Wstydzimy się swojego kraju czy nie??

Miejsce na tematy zupełnie nie związane z Michaelem Jacksonem. Tutaj możesz luźno podyskutować o czym tylko masz ochotę. Jedynie rozmowy te muszą być oczywiście kulturalne :) Zapraszam MJówki do pogawędek.
Awatar użytkownika
majkelzawszespoko
Posty: 1745
Rejestracja: śr, 06 gru 2006, 11:31
Lokalizacja: Katowice

Post autor: majkelzawszespoko »

Secret Man pisze:Oj.. mocne słowa. Francja przez wieki była stolicą intelektualną Europy. Była wielką potęgą i pochodzi z niej wielu wspaniałych ludzi.
a Polska nie? też mieliśmy wielu wspaniałych ludzi, ponad to naród nasz potrafi się jednoczyć w walce za ojczyzne, tej krwawej, jak i romantycznej.
Francja to tchórze do potęgi i tego będe sie trzymał.

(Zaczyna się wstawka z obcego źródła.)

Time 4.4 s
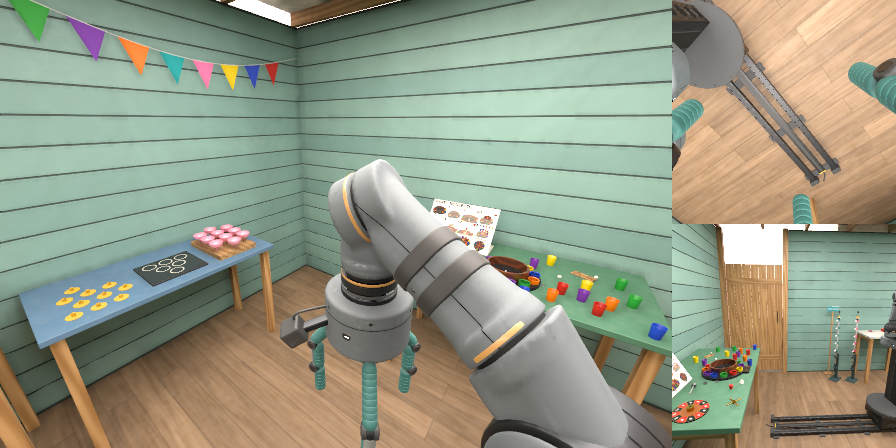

Secret Man pisze:Warto dodać też, że to nie kto inny, a Francja stworzyła Księstwo Warszawskie (i tym samym Polska znowu odzyskała niepodległość).
Napoleon zachłysnięty chwilami wielkiej chwały okazał swą "dobroduszność" narzucając nam własną konstytucje niczym poźniej stalin, i tworząc państwo na pare lat. Dziękujemy Francji i szacunek za to wielki? Nie sądze. :)

Secret Man pisze:A powiedz mi, czy czujesz się dumna z tego, że nbależysz np. do rasy białej, a nie żadnej innej?
po pierwsze, ja jestem on ;)
po drugie tak, czuję sie dumny, że jestem białym Polakiem.
tego sie nie spodziewałeś? :)
ObrazekObrazek
Awatar użytkownika
Xscape
Posty: 776
Rejestracja: pt, 11 mar 2005, 0:13

Post autor: Xscape »

Ja szczerze pisząc czasem miewam przejawy wstydu za swój kraj.Nie chce już tutaj poruszać kwestii szeroko pojetej tolerancji i akceptacji z którymi w dalszym ciagu jest bardzo xle i pewnie będzie tak jeszcze długo.
Jedynym krajem w którym dotychcasz nie miałem zadnego wstydu za swój kraj a byłem wręcz dumny że jestem Polakiem była Chorwacja.Tam ludzie nie patrza na nas Poalków ze skrzywiona miną.Zawsze chetnie nas przyjmuja,pomagają i lubią nas bardzo.W innych krajach to jest róznie.Jak wiadomo Niemcy Polaków nie lubią.A i ja nie lubie niemców.Zazdroszcze im tylko kultury osobistej która nas przewyższa na wsyztskie możliwe strony.Nie ma sie tez co dziwic czemu nas tam nie lubia.
Pamietam jak kiedys pojechałem an wycieczke do Hiszpanii .Pojechalismy pewnego dnia do Barcelony i przy kościele Sagrada Familia jakis kretyn z anszej wycieczki pokusił się o kradziez kartek .Boże jaki wstyd mnie ogarnął .W takich momentach naprawde bardzo wstdyze sie za swój kraj.
W niemczech gdy Polski autokar zatrzymnuje sie an stacjach benzynowych od razu zapieprza babka do kibla aby usiąść i wpuszczac za kase.Niemcury nie cierpia tych anszych polskich autopkarów które zatrzymuja sie na ich stacjach.Właściwie to ja sam nei wiem czy im sie dziwic czy nie.Polacy tłumnie zajmuja toalete i anstepuje wielkie mycie ,siusianie i......nieważne hehe.Najlepiej jeszcze jakby to wszytsko było za darmo.W niemczech zawsze głupio sie czuje jak widze te krzywe spojrzenia.W hiszpanii dobrze sie czułem bo mam od matki natury czorną sierść an głowie i tam nikt nie patrzył na mnie jak na typowego europejczyka z blond kłaklami na głowie.
W czechach tez nie najlepiej sprawa sie przedstawia jesli chodiz o ich sympatie do nas ale o ntym to chyba wsyzscy jzu wiedza.Zawsze jak zatrzymuje sie gdzies tam z rodizna w restauracji to odnosze wrazenie jakby byli dla ans niemili i nawet nie chce wiedziec co ciekawego dodają do obiadu ukochanym polaczkom.

Ogólnie rzecz biorąc gdybym miał wybór to nie chciał bym się urodzić w Polsce.Niestety nie trawie swojego kraju i poziomu ludzi którzy tu mieszkaja.Ja oczywiscie nie mówie o wsyztskich ale o znacznej większosci.O tej szarej mdlacej większosci.Ja jak wyjeżdzam za granice to ożywam,nastepuje u mnie wzrost energii i chęci do życia.